[PD] can [bp~] be obtained with biquad coefficients?
patrice colet
colet.patrice at free.fr
Sat Apr 12 14:25:59 CEST 2014
Le 12/04/2014 08:45, Alexandre Torres Porres a écrit :
> > change the [fexpr~] to something like
> > [fexpr~ $x[0] + ($f2 * $y[-1]) + ($f3 * $y[-2])]
>
> f*ck, I'll be damned, now my patch that implements [bp~] with [fexpr~]

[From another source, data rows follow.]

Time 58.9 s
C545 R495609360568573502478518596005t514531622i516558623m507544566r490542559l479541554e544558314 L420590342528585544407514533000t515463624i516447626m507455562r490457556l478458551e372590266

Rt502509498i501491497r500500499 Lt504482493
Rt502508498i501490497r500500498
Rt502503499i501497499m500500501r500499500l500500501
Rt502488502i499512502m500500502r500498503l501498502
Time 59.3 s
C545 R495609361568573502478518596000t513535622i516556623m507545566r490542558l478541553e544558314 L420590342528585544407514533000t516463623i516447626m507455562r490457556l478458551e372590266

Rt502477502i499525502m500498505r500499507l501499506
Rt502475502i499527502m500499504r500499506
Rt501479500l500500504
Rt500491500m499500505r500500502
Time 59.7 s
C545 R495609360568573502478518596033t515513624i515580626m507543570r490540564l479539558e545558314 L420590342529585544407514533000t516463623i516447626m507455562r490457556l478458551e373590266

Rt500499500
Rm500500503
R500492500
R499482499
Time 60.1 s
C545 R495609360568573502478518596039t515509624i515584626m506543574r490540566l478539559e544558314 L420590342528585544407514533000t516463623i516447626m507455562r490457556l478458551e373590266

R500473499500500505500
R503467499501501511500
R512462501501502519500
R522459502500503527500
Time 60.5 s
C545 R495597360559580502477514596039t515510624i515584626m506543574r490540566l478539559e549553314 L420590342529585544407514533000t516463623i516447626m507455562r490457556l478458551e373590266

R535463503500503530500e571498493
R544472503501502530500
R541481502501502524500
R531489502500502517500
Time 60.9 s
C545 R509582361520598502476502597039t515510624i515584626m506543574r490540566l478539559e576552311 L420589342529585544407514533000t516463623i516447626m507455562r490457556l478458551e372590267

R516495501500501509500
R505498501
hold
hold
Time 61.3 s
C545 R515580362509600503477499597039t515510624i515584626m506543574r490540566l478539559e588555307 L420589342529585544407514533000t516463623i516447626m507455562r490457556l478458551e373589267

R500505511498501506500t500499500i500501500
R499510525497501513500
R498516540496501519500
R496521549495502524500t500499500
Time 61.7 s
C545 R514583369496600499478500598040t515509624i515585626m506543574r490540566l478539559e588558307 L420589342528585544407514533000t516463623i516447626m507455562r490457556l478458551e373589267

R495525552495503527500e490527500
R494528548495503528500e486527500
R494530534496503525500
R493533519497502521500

> seems to work, it's attached. Thanks!
thanks for the share, when I tried to implement filters with expr and
biquad I haven't been able to get it working fully (some clics appeared
when changing frequency)... Your implementation works very well in both
cases, "chapeau bas"
>
> > it's pretty easy to see that from the code you quoted
>
> I can't really see it from the code itself. And, well, remember I
> mentioned about the biquad code?
>
> {
> t_sample output = *in++ + fb1 * last + fb2 * prev;
> if (PD_BIGORSMALL(output))
> output = 0;
> *out++ = ff1 * output + ff2 * last + ff3 * prev;
> prev = last;
> last = output;
> }
>
> Well, I made a silly confusion mistake and thought the first line was
> feedforward (and then equivalent to the bp~). But still, it could be
> it for all I can tell. How can you actually see wether is feedback or not?
>
> Anyway, the patch works and I can also make it on biquad, it's all
> attached.
>
> > after all it's a resonating filter and therefore needs a feedback path.
>
> I wouldn't know about that, but that's how you convinced me you knew
> what you were talking about :)
>
> Thanks again
>
>
> 2014-04-11 16:46 GMT-03:00 volker böhm <vboehm at gmx.ch
> <mailto:vboehm at gmx.ch>>:
>
>
> On 11.04.2014, at 16:48, Alexandre Torres Porres wrote:
>
> > ""last" and "prev" are the last two _output_ samples.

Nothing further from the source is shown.